Taxi drivers have lifted the lid on life as a cabbie, describing the drunken verbal abuse and violence they face almost every night.

Two drivers spoke out after they were attacked last Saturday – one had his minicab stolen and smashed up while the other had his window broken with a bottle of vodka.

The pair called for passengers to give more personal information when they book to dissuade yobbish behaviour and help protect drivers.

Father-of-three Mehmood Hussain, 41, from Hampton, was attacked by two men after he picked them up from a kiosk outside McCluskeys nightclub in Kingston and took them to Chessington Industrial Estate.

He described how his Honda Accord was stolen and later found smashed into a bollard at the junction of Sanger Avenue and Cox Lane.

He said: “I was scared something would happen. They were getting more and more angry. One guy grabbed me from the back with his arm around my neck.

“I pushed his arm up and my head went down and I managed to escaped but my car keys dropped.”

The same night Mohammad Reza Raghami, 47, from Twickenham, picked up three men from the same kiosk to take them to a nightclub at Tower Bridge.

But on the way they started attacking each other.

He stopped in Hanworth where one of them threw a bottle, which smashed the car’s rear window.

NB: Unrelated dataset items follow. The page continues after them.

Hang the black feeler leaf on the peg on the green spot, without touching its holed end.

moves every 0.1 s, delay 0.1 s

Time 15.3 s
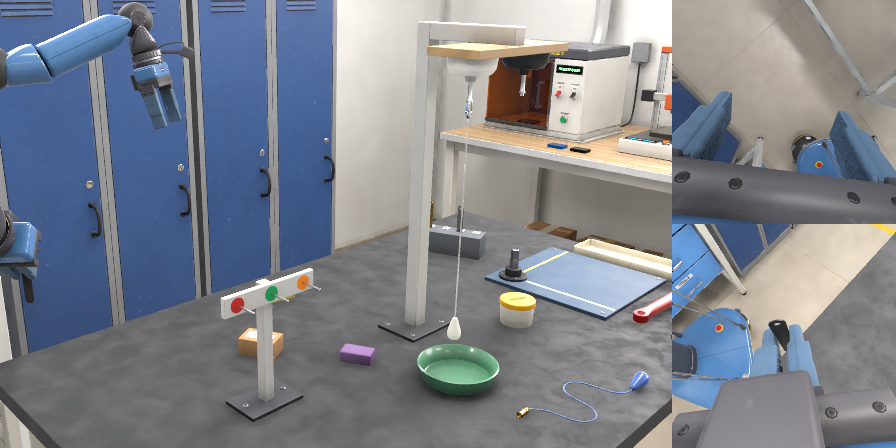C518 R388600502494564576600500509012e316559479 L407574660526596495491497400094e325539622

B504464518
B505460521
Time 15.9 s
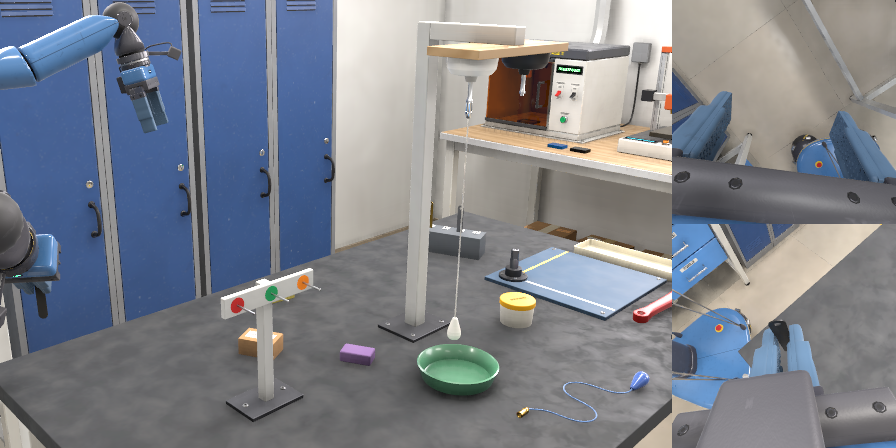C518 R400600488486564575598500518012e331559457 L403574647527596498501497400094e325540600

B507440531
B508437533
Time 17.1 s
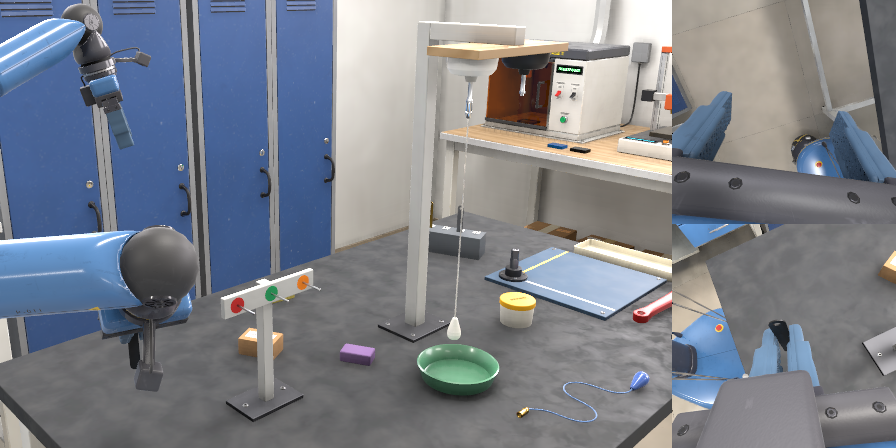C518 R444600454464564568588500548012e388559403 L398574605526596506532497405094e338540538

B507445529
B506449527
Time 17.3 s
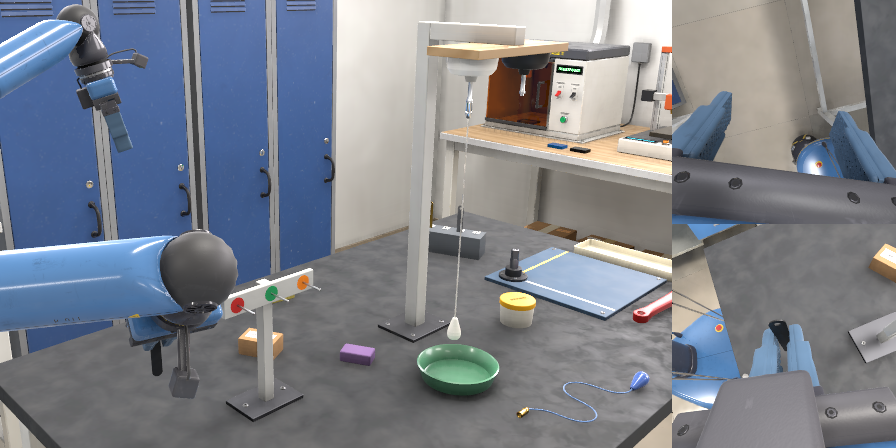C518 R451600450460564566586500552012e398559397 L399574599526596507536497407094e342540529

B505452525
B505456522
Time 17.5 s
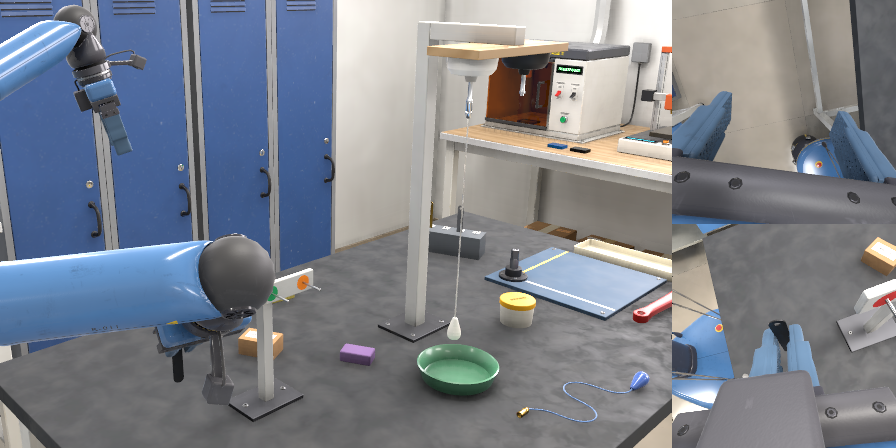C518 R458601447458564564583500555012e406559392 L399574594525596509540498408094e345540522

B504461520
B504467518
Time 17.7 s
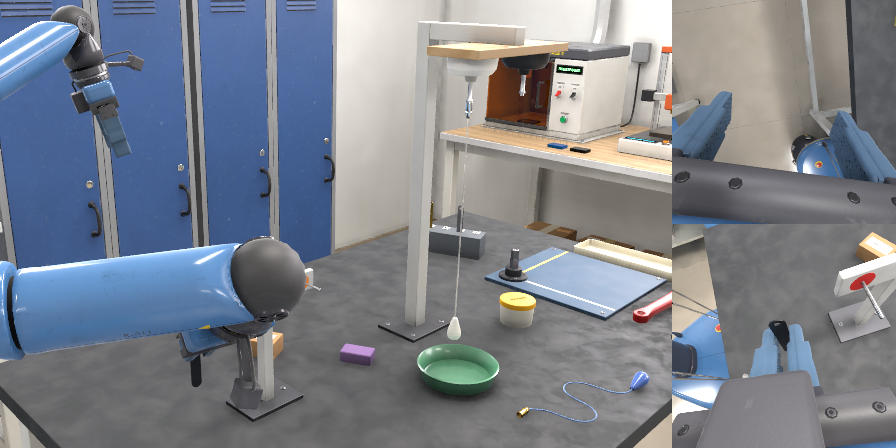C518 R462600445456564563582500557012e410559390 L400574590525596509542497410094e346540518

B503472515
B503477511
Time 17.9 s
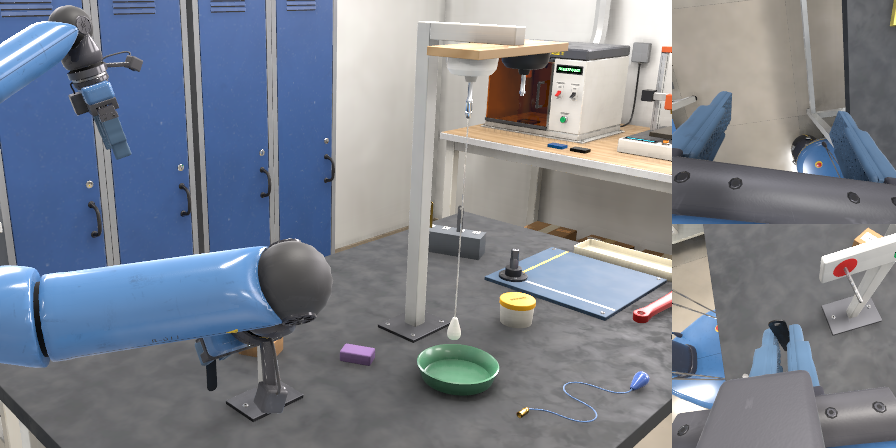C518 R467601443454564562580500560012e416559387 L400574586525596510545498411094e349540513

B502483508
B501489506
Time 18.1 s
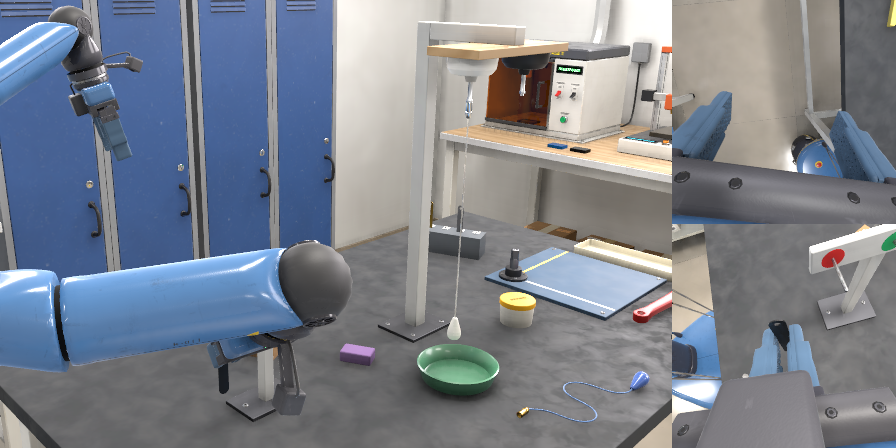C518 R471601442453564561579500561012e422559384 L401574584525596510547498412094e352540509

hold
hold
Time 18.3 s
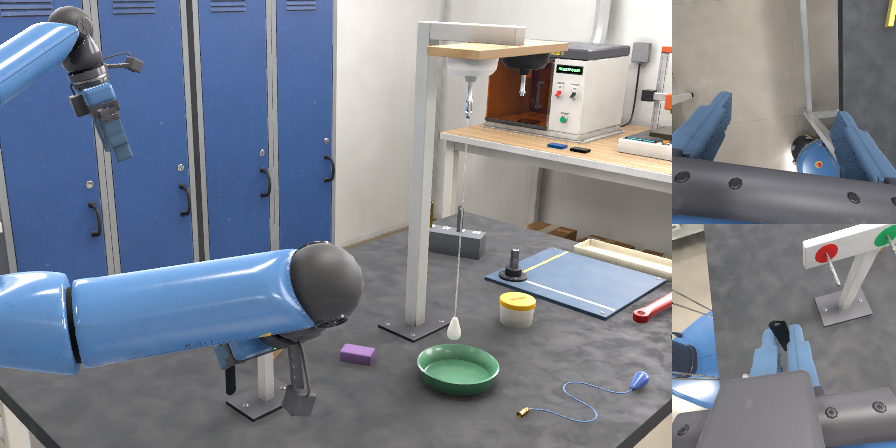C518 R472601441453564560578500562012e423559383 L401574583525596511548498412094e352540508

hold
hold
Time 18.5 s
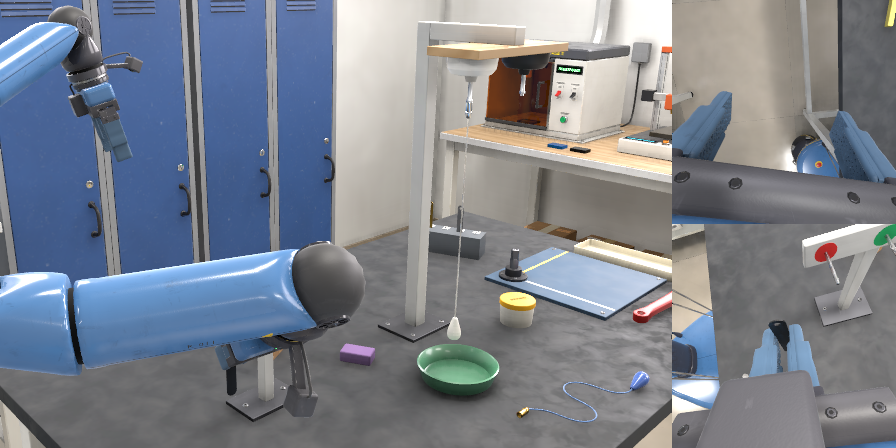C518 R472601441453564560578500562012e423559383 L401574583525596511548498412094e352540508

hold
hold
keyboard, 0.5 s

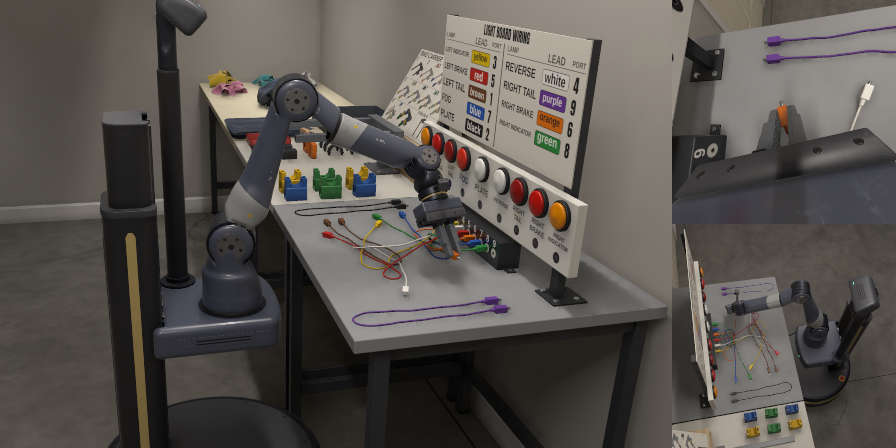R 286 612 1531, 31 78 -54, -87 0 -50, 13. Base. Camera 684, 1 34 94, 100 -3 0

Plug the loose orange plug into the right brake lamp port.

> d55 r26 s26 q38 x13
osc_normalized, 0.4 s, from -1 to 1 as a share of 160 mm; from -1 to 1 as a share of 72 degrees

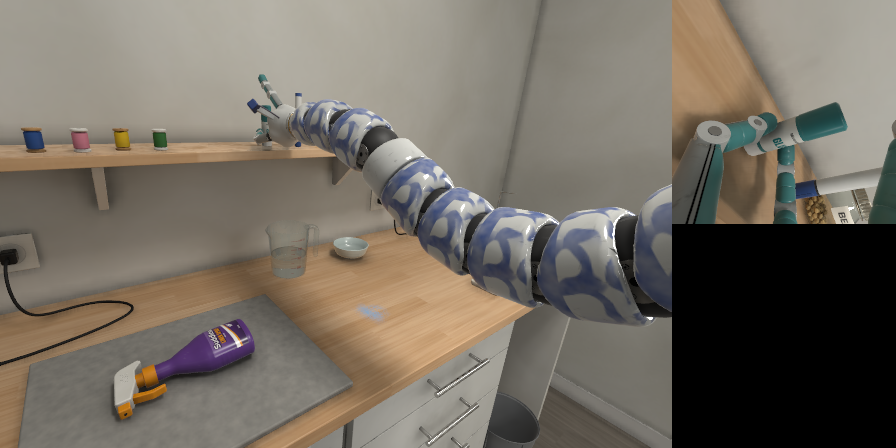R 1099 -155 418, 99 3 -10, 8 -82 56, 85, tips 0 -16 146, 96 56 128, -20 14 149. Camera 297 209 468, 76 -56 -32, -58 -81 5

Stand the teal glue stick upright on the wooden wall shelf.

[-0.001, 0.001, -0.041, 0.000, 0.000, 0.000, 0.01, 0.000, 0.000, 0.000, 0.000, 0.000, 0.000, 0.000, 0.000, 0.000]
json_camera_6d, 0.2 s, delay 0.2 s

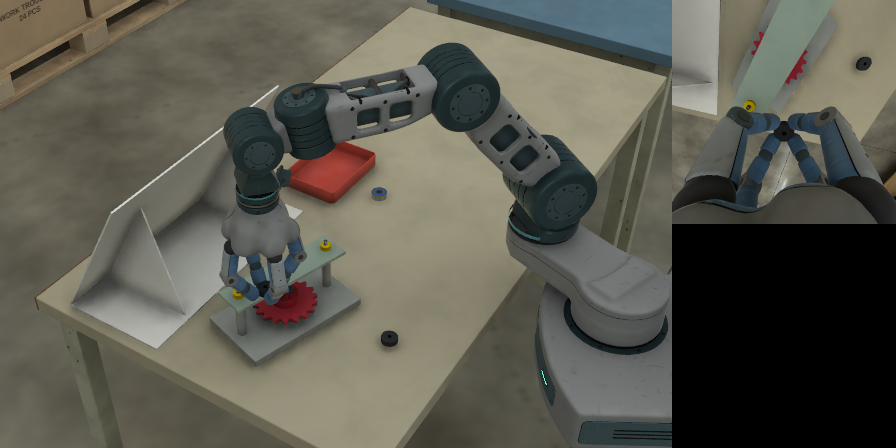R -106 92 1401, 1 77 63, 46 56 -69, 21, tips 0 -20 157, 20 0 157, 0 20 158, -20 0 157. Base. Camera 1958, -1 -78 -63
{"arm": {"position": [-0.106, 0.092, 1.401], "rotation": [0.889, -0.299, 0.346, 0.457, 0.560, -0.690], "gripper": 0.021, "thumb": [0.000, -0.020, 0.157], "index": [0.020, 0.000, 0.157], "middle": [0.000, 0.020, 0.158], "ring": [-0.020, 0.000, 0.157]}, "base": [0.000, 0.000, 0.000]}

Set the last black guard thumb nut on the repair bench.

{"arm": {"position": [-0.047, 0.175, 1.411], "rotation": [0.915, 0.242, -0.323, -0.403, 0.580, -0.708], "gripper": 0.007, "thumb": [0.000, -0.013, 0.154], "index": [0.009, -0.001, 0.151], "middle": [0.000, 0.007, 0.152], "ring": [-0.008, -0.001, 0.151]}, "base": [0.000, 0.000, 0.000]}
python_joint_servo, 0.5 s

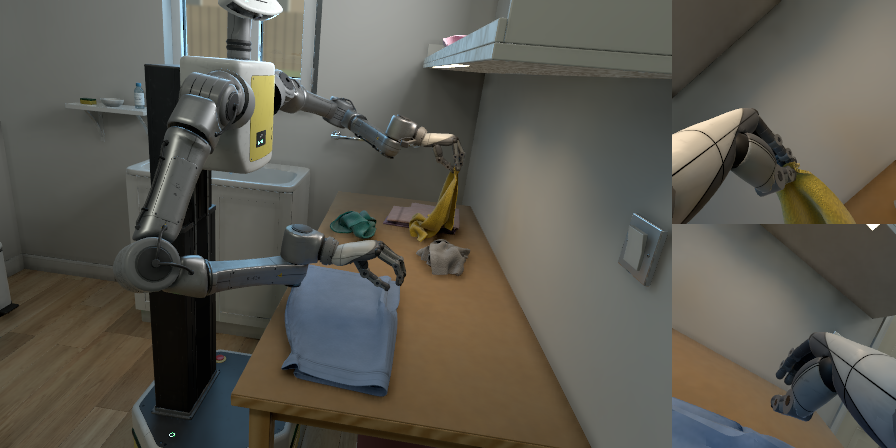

He said: “My job is at night opposite the club and 80 to 85 per cent of my customers are drunk.

“They shout at me and speak badly to me and sometimes punch me and are sick in the car.”

Frank Evans, of Kingston Town Cars, which operates the kiosk, said he was considering bringing in head cameras for kiosk operators.

He said: “Unfortunately when you are dealing with people with drink and drugs it is a well-known part of our trade that they think they can beat people up and not pay their fares.

“It is very difficult. You can’t ask for a passenger’s ID. These guys give false names anyway a lot of the time.”

* Kingston police said a 30-year-old from New Malden and a 31-year-old man from Chessington, had been arrested on suspicion of stealing a minicab and released on bail.